En outre, les premières coopérations mises en place entre certains pays européens, notamment dans l’aviation, ont permis de réaliser environ 30 % d’économies. Ce qui est loin d’être négligeable alors que les budgets Défense des Etats ne cessent de stagner ou de se réduire, à l’exception notable de celui de la Pologne.

Des échéances électorales capitales

Enfin, au lieu de bloquer les discussions, les échéances électorales de 2017 – aussi bien en Allemagne avec les législatives qu’en France avec la présidentielle – devraient accélérer les décisions. « Hollande comme Merkel ont besoin de rassurer leurs peuples après les attentats et de leur prouver que l’Union européenne fait la force », analyse Thomas Pellerin-Carlin.

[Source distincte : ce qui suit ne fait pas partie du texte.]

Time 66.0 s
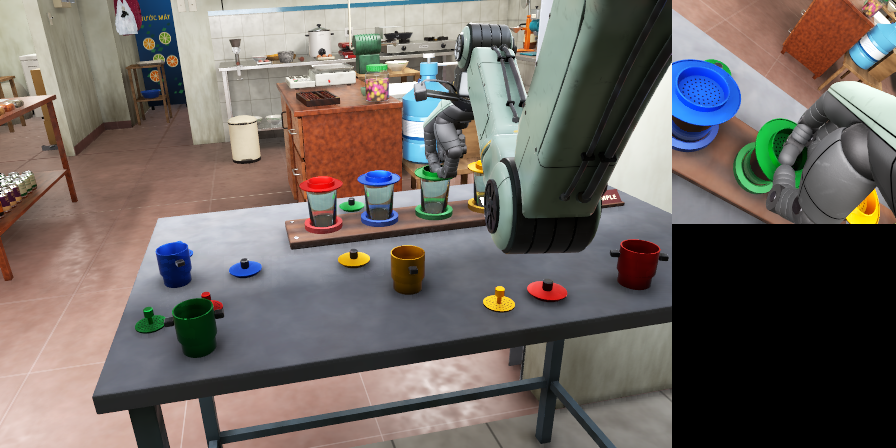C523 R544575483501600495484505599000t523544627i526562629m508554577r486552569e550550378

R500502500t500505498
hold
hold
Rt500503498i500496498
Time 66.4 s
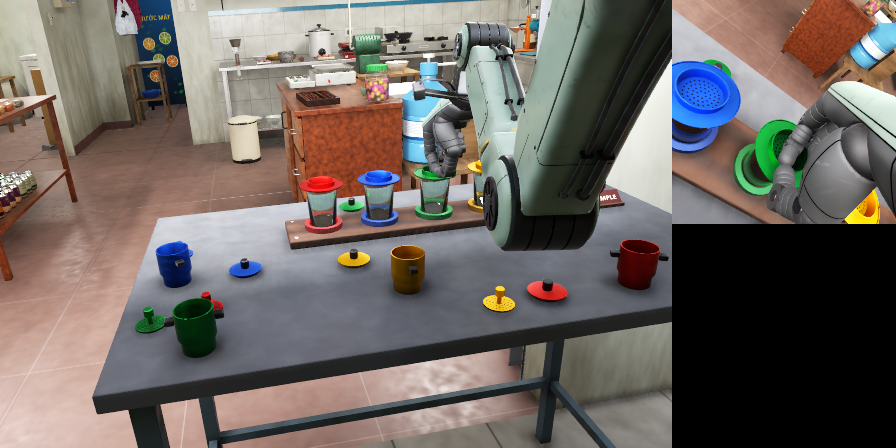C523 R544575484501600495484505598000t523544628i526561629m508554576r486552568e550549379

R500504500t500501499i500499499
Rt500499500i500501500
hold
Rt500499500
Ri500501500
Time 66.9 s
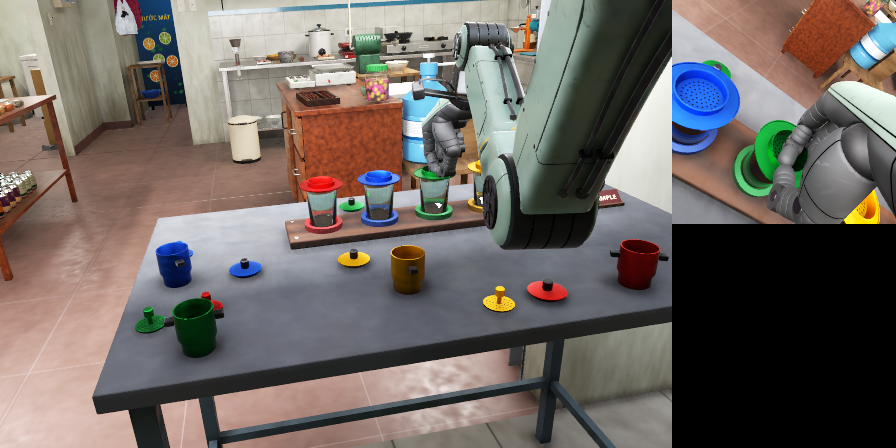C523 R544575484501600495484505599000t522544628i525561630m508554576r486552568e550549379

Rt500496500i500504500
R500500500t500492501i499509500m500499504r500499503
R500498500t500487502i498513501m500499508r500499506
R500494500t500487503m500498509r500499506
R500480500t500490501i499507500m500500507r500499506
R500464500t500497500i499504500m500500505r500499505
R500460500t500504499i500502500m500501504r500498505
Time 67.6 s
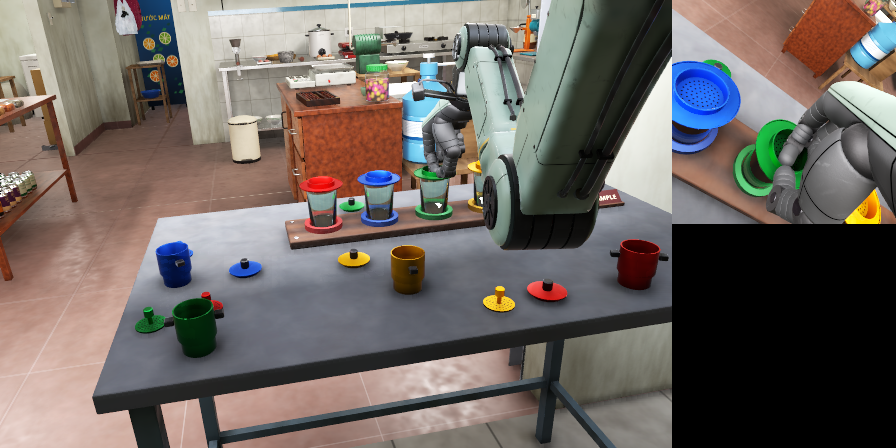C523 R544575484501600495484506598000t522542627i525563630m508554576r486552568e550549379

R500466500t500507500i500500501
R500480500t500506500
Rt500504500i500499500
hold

Les annonces fermes ne tomberont toutefois pas ce lundi : le mini-sommet vise seulement à préparer celui des 27, programmé le 16 septembre à Bratislava (Slovaquie).

La nécessité de (re) construire l’Europe de la défense se fait d’autant plus pressante qu’une autre élection approche : celle du futur président des Etats-Unis, prévue le 8 novembre. Si Donald Trump est élu, il pourrait bien appliquer ses promesses. Comme celle de ne pas venir en aide aux pays européens qui ne seraient pas à jour de leurs paiements à l’Otan. Une annonce qui ne manque pas d’effrayer les pays de l’Est, alors que la Russie intensifie sa présence aux frontières ukrainiennes.